January 23, 2022

The Impossible Possibility for an Impossible Time, III: In Every Glass of Common Water, Hints of Garnet-Gold

Passage: John 2:1–11

The wedding was only the beginning.

Ever since it has been miracle:
Touching the shoreline of the other in our sleep,
Waking warm beneath our roof,
Hoeing the wheat shoots in our fields.

Our union was not singular; we fought
And sulked, sickened like the other folk.
But in every glass of common water,
We tasted hints of garnet-gold.

Kathy Coffey,  The Cana Couple Reminisce

According to the Gospel of John, the wedding at Cana is Jesus’ debut on history’s stage. This is what gets him noticed at the beginning.

They run out of wine at a wedding in Cana where Jesus and Mother Mary are guests. I don’t know why Mary thinks the empty bar is her problem to solve, but in any case, she presses her inimitable son into service.

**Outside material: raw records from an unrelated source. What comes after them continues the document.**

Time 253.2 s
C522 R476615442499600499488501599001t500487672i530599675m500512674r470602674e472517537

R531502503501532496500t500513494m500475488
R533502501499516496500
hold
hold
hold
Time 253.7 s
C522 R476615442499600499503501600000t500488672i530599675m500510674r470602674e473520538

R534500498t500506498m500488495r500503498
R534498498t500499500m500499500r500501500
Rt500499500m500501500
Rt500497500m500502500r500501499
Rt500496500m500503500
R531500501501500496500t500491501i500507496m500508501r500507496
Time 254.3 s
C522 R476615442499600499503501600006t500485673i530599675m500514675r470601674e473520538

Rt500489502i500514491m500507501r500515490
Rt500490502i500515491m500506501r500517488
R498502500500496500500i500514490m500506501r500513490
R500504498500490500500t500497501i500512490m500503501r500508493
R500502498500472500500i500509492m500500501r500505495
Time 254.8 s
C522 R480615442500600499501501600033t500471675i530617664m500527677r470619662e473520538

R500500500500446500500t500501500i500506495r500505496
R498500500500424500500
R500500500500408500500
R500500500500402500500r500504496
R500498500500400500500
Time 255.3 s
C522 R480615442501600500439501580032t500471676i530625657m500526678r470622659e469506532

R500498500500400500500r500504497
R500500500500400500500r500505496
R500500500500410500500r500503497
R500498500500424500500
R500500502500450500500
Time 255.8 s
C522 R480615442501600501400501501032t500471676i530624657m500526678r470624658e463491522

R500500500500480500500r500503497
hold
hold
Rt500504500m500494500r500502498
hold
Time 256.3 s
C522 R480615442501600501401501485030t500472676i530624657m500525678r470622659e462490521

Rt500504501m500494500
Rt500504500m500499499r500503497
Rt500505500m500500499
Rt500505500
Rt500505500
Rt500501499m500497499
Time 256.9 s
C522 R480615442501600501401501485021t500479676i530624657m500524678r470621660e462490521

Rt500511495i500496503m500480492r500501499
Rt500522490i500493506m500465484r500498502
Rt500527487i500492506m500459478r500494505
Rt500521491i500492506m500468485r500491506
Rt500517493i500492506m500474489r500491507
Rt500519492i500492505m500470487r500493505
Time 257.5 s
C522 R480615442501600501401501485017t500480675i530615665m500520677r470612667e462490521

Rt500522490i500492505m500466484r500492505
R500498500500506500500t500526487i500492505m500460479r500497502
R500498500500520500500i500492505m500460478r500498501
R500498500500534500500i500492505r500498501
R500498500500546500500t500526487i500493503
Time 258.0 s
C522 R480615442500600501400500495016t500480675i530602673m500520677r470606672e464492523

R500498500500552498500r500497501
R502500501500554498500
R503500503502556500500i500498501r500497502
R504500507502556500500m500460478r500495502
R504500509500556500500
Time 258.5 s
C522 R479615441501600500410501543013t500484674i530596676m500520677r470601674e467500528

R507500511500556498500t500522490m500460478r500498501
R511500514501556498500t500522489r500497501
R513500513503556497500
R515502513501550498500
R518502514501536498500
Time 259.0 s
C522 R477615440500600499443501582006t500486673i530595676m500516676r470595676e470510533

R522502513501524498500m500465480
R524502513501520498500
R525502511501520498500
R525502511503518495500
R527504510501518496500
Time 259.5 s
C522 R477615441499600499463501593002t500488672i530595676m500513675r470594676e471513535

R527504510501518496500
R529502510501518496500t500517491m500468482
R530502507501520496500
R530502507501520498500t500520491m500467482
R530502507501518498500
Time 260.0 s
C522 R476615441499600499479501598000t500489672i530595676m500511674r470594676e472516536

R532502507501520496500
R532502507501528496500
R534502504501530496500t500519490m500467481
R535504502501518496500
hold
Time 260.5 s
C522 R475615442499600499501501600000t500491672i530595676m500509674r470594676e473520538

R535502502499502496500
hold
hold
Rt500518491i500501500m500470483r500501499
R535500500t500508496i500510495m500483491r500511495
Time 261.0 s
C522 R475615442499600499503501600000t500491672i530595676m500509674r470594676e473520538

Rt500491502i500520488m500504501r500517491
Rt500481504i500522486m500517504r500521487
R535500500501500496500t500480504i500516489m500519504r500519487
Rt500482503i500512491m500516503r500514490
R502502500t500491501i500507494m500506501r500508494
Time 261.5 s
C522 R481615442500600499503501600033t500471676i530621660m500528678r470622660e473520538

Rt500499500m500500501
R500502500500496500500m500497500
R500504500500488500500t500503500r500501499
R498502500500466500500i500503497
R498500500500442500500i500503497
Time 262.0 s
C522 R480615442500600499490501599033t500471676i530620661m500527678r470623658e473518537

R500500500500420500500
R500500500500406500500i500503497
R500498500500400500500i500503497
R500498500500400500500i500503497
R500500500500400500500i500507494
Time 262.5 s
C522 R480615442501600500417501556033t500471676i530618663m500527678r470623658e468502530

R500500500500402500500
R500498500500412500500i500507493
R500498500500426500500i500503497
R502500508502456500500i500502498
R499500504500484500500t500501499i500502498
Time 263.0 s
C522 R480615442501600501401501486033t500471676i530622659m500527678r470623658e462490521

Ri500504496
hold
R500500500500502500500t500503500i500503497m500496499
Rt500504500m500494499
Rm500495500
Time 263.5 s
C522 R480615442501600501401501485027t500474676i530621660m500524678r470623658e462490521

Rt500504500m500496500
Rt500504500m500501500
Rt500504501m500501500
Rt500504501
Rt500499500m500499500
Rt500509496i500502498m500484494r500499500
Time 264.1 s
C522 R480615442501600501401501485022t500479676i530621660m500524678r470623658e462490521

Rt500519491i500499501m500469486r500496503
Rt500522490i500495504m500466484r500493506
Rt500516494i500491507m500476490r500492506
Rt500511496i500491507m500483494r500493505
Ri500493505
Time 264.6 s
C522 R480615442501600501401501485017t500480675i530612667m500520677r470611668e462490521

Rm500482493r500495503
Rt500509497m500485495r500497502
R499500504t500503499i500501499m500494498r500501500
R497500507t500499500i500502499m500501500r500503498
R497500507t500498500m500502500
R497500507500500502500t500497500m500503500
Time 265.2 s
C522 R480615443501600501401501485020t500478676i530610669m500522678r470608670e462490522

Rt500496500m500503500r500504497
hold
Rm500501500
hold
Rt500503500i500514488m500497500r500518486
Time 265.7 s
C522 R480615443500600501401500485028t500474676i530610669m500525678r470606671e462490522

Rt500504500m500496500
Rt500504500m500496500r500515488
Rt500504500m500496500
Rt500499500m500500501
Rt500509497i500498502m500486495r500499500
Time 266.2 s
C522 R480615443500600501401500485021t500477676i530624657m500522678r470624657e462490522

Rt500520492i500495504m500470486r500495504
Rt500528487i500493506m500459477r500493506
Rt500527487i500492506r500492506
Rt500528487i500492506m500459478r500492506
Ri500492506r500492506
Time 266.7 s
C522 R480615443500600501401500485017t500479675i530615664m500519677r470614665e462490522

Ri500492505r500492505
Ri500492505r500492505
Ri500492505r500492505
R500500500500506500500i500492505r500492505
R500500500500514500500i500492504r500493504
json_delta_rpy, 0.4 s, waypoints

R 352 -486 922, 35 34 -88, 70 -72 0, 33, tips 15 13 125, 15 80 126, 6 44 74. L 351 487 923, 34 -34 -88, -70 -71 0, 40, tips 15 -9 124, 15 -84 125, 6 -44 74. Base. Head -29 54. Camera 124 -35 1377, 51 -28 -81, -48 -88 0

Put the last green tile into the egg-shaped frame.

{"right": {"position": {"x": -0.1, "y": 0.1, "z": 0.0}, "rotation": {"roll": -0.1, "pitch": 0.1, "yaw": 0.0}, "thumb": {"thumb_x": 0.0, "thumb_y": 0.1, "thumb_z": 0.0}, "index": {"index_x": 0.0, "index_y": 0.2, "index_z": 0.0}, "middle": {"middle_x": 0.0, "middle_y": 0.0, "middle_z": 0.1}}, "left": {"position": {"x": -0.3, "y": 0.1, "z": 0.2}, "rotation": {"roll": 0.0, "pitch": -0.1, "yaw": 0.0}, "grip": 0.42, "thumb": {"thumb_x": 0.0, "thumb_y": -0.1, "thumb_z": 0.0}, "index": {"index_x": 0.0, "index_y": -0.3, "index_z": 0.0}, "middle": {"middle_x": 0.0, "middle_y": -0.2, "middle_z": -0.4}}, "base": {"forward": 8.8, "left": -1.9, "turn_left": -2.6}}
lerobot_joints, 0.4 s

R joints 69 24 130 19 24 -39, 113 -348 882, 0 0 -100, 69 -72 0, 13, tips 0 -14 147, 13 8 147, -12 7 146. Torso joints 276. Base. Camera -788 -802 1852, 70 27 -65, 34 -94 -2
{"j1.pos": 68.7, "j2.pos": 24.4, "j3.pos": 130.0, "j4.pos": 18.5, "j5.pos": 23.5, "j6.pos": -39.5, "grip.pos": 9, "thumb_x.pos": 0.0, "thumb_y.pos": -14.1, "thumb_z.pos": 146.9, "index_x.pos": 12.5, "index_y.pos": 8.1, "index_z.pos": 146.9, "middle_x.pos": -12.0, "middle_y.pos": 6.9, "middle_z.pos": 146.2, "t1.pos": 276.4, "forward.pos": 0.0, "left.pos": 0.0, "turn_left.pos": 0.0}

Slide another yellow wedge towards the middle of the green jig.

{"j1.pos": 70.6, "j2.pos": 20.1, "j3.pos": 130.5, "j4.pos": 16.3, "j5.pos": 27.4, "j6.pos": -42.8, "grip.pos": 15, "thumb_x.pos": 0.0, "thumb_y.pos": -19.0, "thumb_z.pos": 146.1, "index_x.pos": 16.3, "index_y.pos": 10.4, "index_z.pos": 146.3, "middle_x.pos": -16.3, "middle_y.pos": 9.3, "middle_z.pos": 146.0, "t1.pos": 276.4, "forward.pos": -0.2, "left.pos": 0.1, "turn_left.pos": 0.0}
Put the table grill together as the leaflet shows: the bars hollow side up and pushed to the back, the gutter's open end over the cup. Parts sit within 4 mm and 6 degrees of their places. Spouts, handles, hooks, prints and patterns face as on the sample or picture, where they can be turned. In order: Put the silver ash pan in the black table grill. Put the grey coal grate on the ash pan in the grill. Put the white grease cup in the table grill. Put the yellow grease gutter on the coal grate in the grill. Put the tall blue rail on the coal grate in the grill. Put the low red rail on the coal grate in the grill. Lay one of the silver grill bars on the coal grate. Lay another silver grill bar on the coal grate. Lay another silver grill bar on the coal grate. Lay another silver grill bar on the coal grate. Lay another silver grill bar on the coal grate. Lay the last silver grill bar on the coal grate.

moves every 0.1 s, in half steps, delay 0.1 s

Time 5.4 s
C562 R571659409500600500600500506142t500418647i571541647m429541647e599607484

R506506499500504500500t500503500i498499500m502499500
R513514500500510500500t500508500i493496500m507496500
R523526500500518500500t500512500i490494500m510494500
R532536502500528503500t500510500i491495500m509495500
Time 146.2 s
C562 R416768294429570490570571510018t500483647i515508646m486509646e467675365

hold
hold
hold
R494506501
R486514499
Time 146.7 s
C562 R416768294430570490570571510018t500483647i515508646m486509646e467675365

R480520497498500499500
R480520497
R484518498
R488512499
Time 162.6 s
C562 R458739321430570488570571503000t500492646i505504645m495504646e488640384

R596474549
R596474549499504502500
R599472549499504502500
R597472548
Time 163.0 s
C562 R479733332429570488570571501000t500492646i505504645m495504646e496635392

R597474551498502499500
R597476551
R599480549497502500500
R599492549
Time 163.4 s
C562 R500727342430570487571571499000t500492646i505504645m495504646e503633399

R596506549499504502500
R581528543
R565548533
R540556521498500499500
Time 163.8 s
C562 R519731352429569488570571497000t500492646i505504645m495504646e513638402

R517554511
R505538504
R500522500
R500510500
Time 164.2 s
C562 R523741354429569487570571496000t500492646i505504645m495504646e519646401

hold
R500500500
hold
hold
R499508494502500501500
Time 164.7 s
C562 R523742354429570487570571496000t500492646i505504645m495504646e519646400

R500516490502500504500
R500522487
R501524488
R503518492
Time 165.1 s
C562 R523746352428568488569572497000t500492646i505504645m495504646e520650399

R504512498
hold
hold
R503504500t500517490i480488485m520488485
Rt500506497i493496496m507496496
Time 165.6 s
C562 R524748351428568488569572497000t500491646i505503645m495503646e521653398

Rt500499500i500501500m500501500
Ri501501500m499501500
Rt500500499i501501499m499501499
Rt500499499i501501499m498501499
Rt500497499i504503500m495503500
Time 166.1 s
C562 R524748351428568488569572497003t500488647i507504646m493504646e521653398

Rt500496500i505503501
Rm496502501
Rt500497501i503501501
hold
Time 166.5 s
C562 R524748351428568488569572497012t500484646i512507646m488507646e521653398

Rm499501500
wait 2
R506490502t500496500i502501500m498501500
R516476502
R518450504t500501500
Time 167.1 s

There were six stone water jars at the Cana Hilton; each stone jar could hold 25 gallons. So Jesus turns 150 gallons of common well water into a plush, garnet King David cabernet sauvignon with a pungent nose and a long finish that would get a 98 from Wine Spectator. That’s four more bottles for every single guest!  Have you ever been to a wedding that was that well-lubricated?

It seems to Katie and Christine and me that the Christ-like virtues have never been quite as intensely necessary as right now during this impossible time of pandemic and racial discord and political divisiveness. There is a “persistent hum of incivility.”

The other day a flight from Miami to London was 500 miles out over the Atlantic when it had to turn around and go back to Miami because one woman refused to wear a mask. She probably made a hundred people a day late.

One woman noticed that at the grocery store or the drug store or on an airplane, when people are mean, they’re a heck of a lot meaner. “Instead of saying ‘This really inconvenienced me,’ they say, ‘What the hell is wrong with you?’ It’s a different scale of mean.[1]  Yes? A different scale of mean.

So what do we learn about virtue from Jesus in this story of the Wedding at Cana? How is this God’s word for us today? Well I know some of you are thinking it, so I’ll just say it for you. It means “More wine!”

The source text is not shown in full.